These people sound like terrorists, but news reports assure us that these were just shoppers looking for bargains. For Christmas.

You know, "For unto us, a child is born." That Christmas.

So far, no one has come forward to admit a role in this man's death. Officials said it will be hard to identify the hundreds of people who mowed over Damour. Hard to prove recklessness or intent to harm, too.

I'll leave it to those who are trained in such matters to explain how human beings could march across a man's body for a cheaper flat-screen TV. There are dark spots on some souls that no amount of light can illuminate, and sometimes the only consolation in the wake of such human ugliness is my inability to understand it.

After the stampede at Wal-Mart, I keep thinking about store clerks across the country and what they will have to put up with during this season of cheer. Thankfully, most of them will not have to risk their lives on the job. Not so secure is a clerk's dignity, which isn't worth a saved penny to those who love to dump their rage on the anonymous person ringing up the total at Register 7.

Times are tough for everyone, but there's an extra kick in the caboose for those paid an hourly wage to be nice no matter what, which includes just about everyone wearing a smock and smile at the local discount store. Especially these days.

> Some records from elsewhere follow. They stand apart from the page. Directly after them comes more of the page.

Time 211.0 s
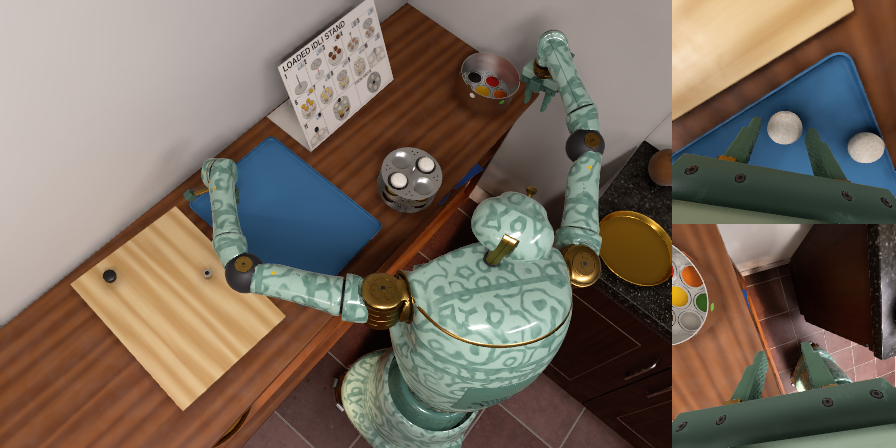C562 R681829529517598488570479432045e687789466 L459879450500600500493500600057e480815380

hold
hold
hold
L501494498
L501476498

The Wall Street Journal reported last month that some chain stores are timing their cashiers at checkout lines.

"A clock starts ticking the instant (a cashier) scans a customer's first item," wrote WSJ reporter Vanessa O'Connell, "and it doesn't shut off until his register spits out a receipt."

At 185 Meijer stores, for example, management monitors a cashier's every transaction and scores his performance every week.

If he has too many weeks that fall below 95 percent of the base-line score, he's either demoted to a lower-paying job or fired.

Apparently, this is a growing trend in retail, which means even the nicest of customers can become a drag. Think about it: Elderly fingers fumbling with change. Mothers wrestling screaming babies out of carts and fishing for charge cards. And then there are those annoying customers who want to clog up the works with human kindness, perhaps asking the clerk whether she's had time to finish her shopping.

What do they think this is? Christmas?

I'm thinking of a song. You know, the one about how good Christian men rejoice with heart and soul and voice:

"Now ye hear of endless bliss. Joy! Joy! Jesus Christ was born for this! Christ was born for this! Christ was born for this!"

So not .

Not every clerk at every store is a saint. I've met the occasional grumpy cashier in recent weeks, and as fun goes, these encounters rank right up there with eye surgery. But the thing is, in every case, I didn't know whom she had to deal with before I got there. What I did know is that toe-to-toe, the advantages were all mine.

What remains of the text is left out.